Cardiac soluble guanylate cyclase protects against the cardiac dysfunction induced by chronic doxorubicin treatment in mice
BMC Pharmacology and Toxicology volume 16, Article number: A96 (2015)
The use of doxorubicin (DOX), a potent chemotherapeutic agent, is limited by cardiotoxicity, leading to congestive heart failure in up to 5% of DOX-treated patients. Dysfunctional cyclic guanosine 3’, 5’-monophosphate (cGMP) signaling has been implicated in various cardiovascular diseases, including cardiotoxicity associated with DOX administration. We tested the hypothesis that cGMP generated by soluble guanylate cyclase (sGC), the target for clinically available pharmacological agents that enhance cGMP levels (e.g. riociguat), protects against DOX-induced cardiomyopathy.
Methods and results
Nitric oxide (NO)-stimulated sGC enzyme activity was lower in myocardial tissue extracts from wild-type (WT) mice exposed to DOX (20 mg/kg, IP, 24h), than from vehicle-treated WT mice (20.4±2.1 vs. 25.7±1.4 pmol cGMP/mg protein/min, respectively, n=10 for both, P<0.05). To investigate whether decreased cardiac cGMP synthesis by sGC contributes to DOX-induced cardiotoxicity, we studied mice with a cardiomyocyte-specific deficiency in the α1-subunit of sGC (sGCα1-/-), obtained using a Cre-lox conditional knockout strategy. At baseline, left ventricular (LV) dimensions and function, assessed via transthoracic echocardiography (TTE), were similar in sGCα1-/- and WT mice. After 12 weeks DOX (2 mg/kg/week, IP), TTE and invasive hemodynamic measurements revealed greater LV dysfunction and dilatation in sGCα1-/- than in WT mice (Table 1).

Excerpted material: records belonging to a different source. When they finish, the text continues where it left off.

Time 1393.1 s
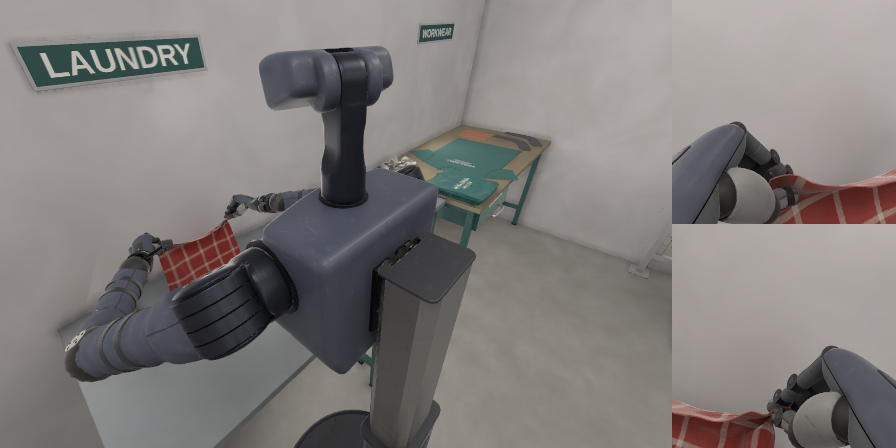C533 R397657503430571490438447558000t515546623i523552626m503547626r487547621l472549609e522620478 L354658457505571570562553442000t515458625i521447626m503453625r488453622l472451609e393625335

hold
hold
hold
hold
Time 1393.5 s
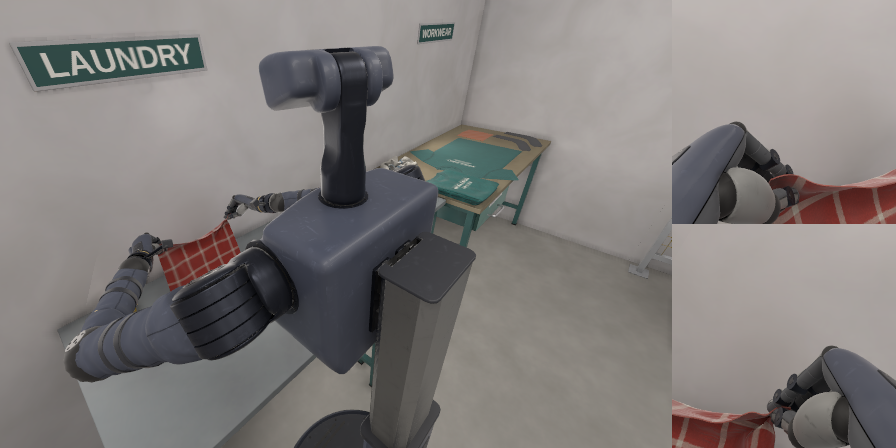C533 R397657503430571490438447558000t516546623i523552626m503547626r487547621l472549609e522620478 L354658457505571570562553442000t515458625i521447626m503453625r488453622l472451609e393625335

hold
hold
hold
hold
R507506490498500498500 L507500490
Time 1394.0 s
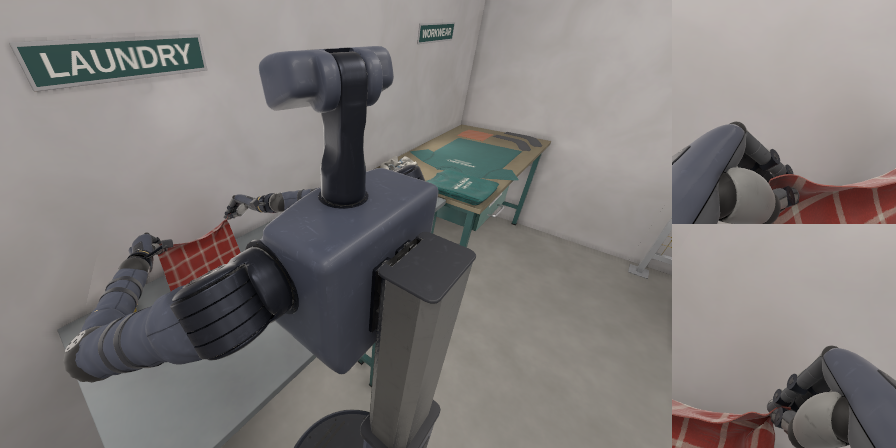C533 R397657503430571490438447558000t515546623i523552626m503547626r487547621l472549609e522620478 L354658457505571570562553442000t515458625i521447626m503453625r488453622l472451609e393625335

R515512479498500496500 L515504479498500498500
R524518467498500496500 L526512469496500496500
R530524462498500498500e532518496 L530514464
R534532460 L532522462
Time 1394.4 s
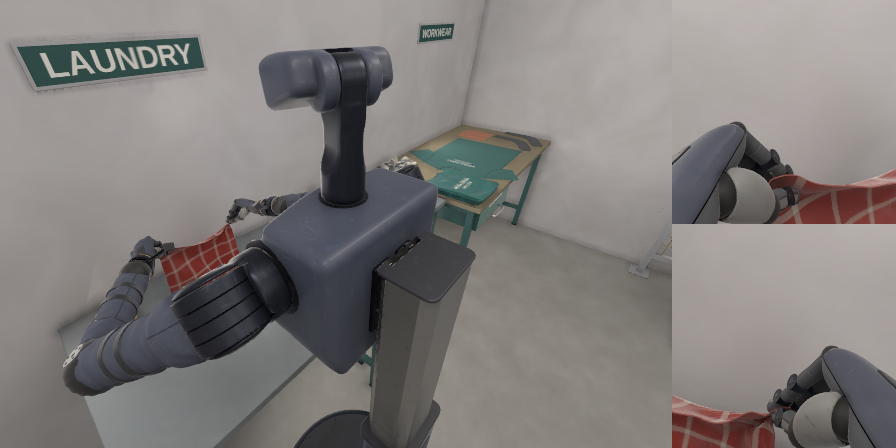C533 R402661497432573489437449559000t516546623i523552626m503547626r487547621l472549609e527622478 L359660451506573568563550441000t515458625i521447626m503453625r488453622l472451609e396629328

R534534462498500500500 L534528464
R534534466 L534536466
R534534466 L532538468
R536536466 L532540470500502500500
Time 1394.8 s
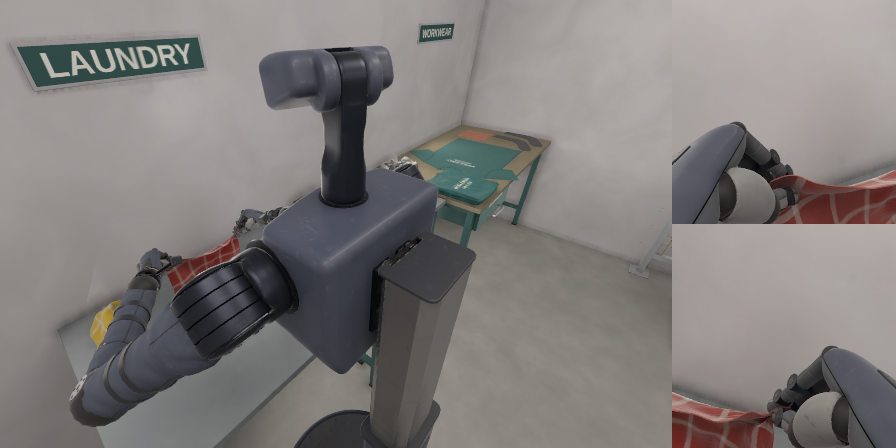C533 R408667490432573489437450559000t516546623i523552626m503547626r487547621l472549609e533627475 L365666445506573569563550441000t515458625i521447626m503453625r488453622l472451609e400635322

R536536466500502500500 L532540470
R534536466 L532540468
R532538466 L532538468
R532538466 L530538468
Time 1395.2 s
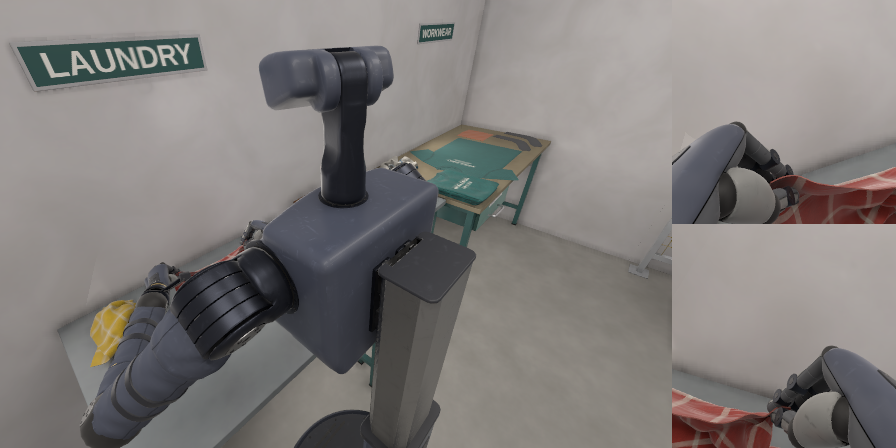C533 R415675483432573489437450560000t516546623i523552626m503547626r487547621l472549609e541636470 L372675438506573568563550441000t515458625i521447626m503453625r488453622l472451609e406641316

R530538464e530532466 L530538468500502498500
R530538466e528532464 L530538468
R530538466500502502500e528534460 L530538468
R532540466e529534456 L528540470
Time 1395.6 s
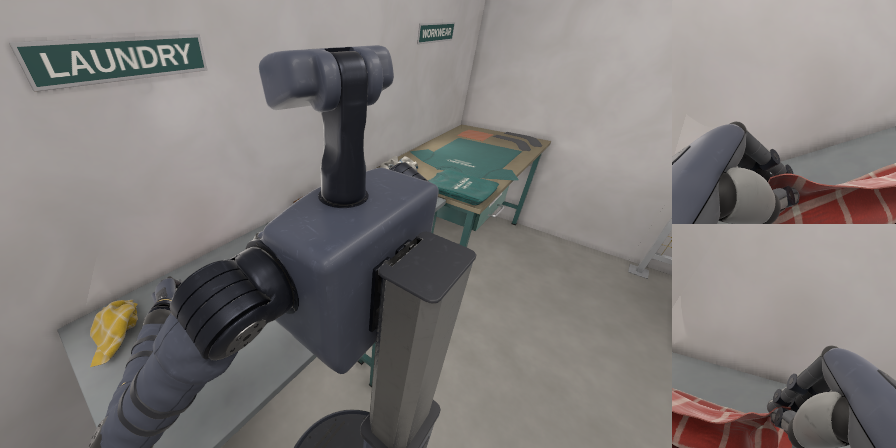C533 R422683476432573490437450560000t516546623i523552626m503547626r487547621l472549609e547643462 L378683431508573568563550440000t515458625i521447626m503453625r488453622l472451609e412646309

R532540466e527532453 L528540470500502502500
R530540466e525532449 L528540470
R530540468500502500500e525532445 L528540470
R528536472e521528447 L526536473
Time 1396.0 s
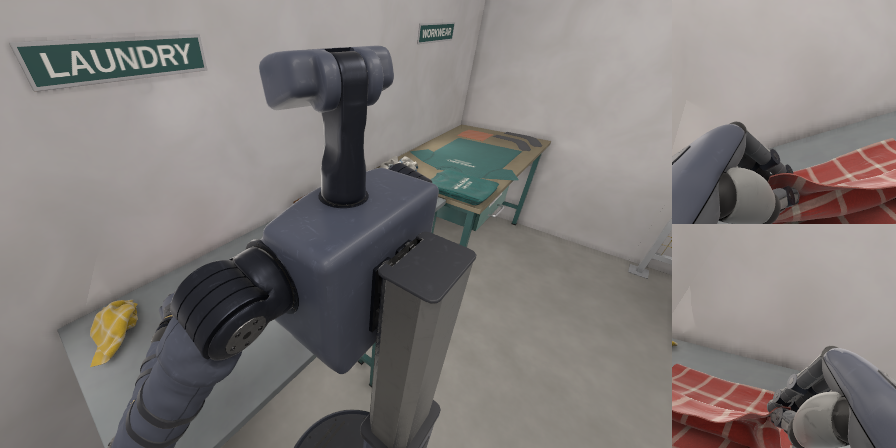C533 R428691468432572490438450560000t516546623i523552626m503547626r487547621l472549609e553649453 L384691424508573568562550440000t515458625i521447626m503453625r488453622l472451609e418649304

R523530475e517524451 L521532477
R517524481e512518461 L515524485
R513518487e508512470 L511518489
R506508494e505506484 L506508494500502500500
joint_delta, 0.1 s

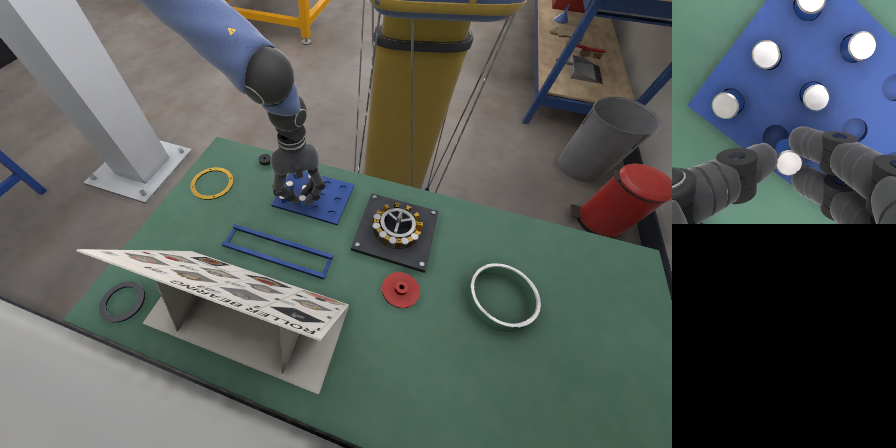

In a second mouse model, myocardial sGC activity was reduced by cardiomyocyte-specific expression of a dominant-negative sGCα1 mutant (DNsGCα1tg/+) in an inducible manner (Tet-Off). Withdrawing tetracycline from the diet resulted in a ~50% reduction of cardiac sGC activity (18.6±2.6 vs. 32.0±5.4 pmol cGMP/mg protein/min in 8 DNsGCα1tg/+and 8 WT mice, respectively, P<0.05). At baseline, LV dimensions and function were similar in DNsGCα1tg/+and WT mice. Chronic DOX treatment resulted in greater LV systolic dysfunction and dilatation in DNsGCα1tg/+ than in WT mice after 8 and 12 weeks (TTE, data not shown). Importantly, LV dysfunction observed in DNsGCα1tg/+exposed to DOX for 12 weeks could be attenuated by re-adding tetracycline to the diet [thereby suppressing expression of the dominant negative sGCα1 mutant and de-repressing endogenous sGC activity] after 8 weeks of DOX administration: fractional shortening improved significantly in DNsGCα1tg/+ mice by 16 weeks (28±1% at 8 weeks vs. 35±1% at 16 weeks, n=17 and 20, respectively, P <0.05).
Reduced myocardial sGC activity results in increased LV dysfunction and dilatation in DOX-treated mice. Pharmacological stimulation of sGC may represent a promising therapeutic approach to tackle DOX-associated cardiotoxicity.
Stefan P Janssens and Emmanuel S Buys contributed equally to this work.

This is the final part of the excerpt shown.